Hong Kong researchers developing 'biorefinery' to transform food waste
'Biorefinery' uses fungi to turn waste into an ingredient for making everyday products
A team of Hong Kong scientists say they have found a way to transform food waste into laundry detergent, plastic ingredients, and a host of everyday products, in a discovery that may ease pressure on the city's bulging landfills.
Products from the "biorefinery" could even generate income, according to team leader Dr Carol Lin, a visiting assistant professor at City University. She unveiled details of the project in the United States last week at the 244th National Meeting and Exposition of the American Chemical Society in Philadelphia.
"We are developing a new kind of biorefinery, a food biorefinery, and this concept could become very important in the future, as the world strives for greater sustainability," she said. "Our new process addresses the food waste problem by turning trash into treasure, such as detergent ingredients and bio-plastics, which can be incorporated into other useful products."
The biorefinery process involves blending food waste with a mixture of fungi that excrete enzymes to break down carbohydrates into simple sugars. The blend is fermented in a vat where bacteria convert the sugars into succinic acid. Succinic acid can be used to make a range of products - from laundry detergent to plastics and medicine.

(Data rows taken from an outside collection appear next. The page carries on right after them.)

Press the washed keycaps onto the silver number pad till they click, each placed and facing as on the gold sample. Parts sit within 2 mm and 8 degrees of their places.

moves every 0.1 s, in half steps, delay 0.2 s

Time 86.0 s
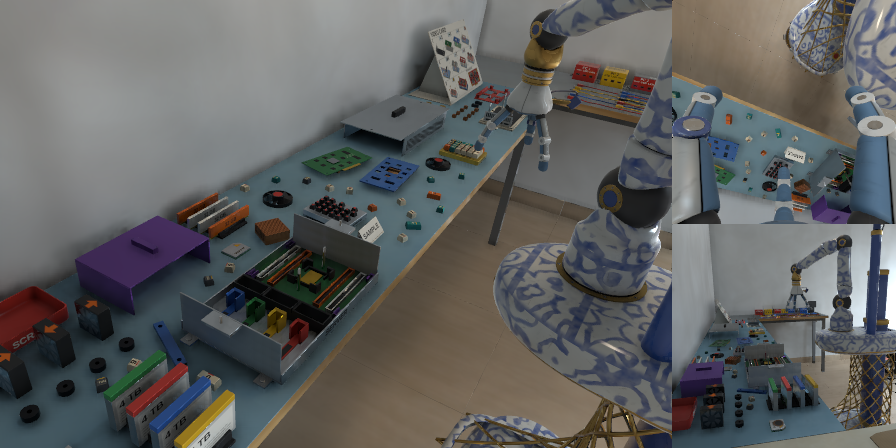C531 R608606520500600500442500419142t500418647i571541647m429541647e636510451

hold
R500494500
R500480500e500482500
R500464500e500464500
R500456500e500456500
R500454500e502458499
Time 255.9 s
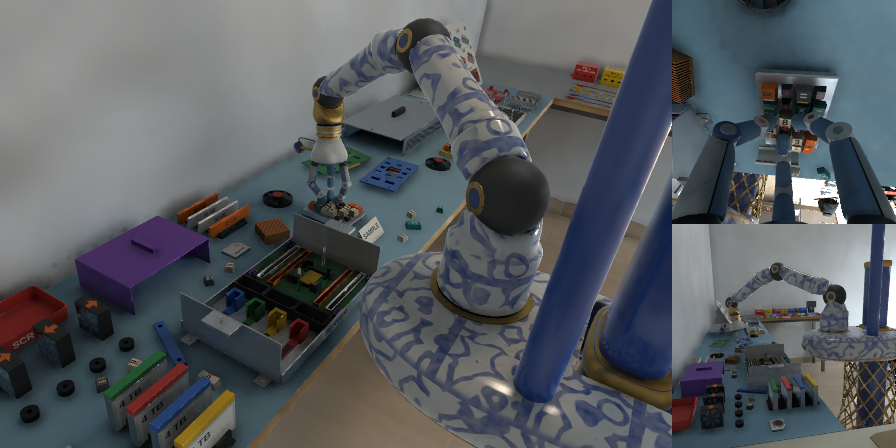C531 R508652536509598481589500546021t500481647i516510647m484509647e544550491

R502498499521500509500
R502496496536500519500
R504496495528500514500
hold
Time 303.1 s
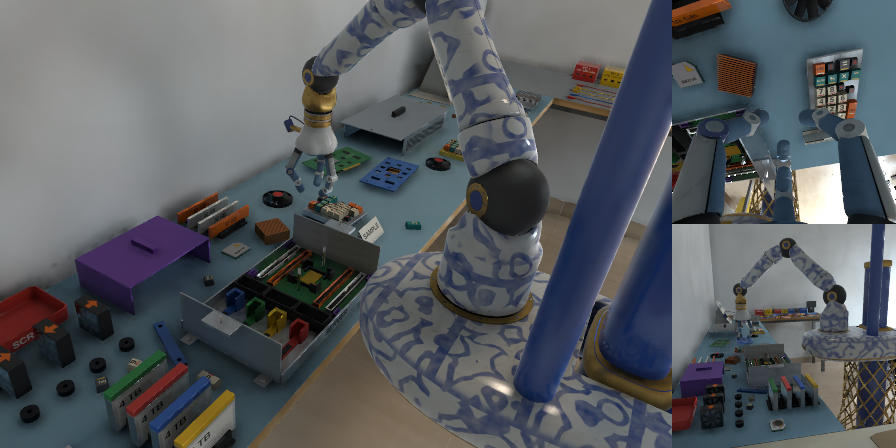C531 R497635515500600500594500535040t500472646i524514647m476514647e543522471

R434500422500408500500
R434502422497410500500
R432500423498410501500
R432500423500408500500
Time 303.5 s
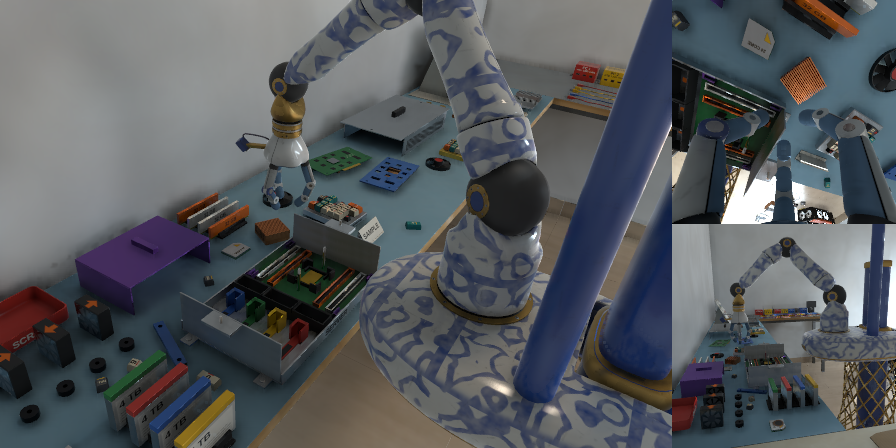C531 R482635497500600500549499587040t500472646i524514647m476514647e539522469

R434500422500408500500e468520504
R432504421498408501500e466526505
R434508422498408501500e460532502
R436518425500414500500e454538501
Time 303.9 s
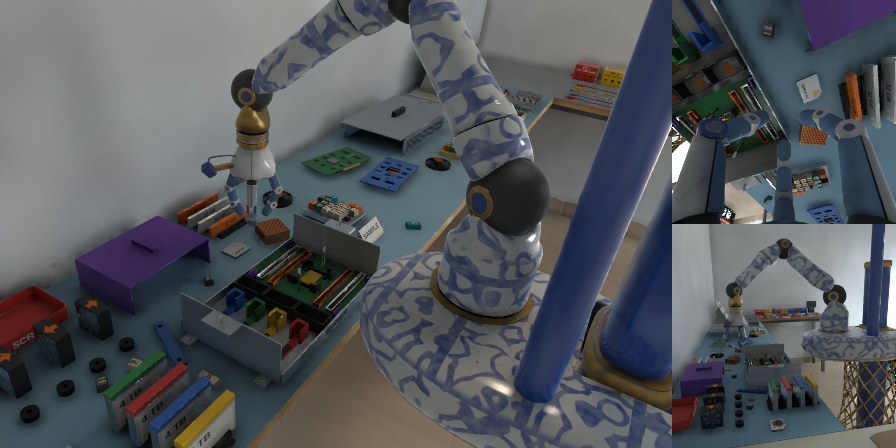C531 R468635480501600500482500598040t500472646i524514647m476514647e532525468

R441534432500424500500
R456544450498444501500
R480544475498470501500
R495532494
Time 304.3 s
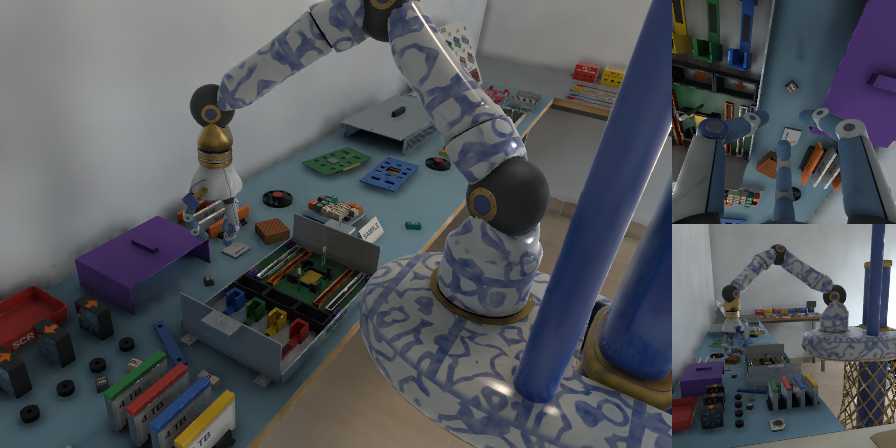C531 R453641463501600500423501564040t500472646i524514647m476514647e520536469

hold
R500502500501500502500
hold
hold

The team received a HK$518,000 grant from Hong Kong's Innovation and Technology Commission last year, and the work is due to be completed next August.
Food waste from Starbucks in Hong Kong and drink-maker Vitasoy International is being used in the testing.
In addition to providing a sustainable source of succinic acid, the technology could yield numerous environmental benefits, Lin said. Starbucks Hong Kong alone produces nearly 5,000 tonnes of food waste every year.
At present, this waste is incinerated, composted or disposed of in landfills. Lin's process could convert the waste into useful products. She has transformed food waste from CityU's cafeteria and other mixed food wastes into useful substances using the technology. The process could become commercially viable on a much larger scale with additional money from investors. "In the meantime, our next step is to … scale up the process," she said.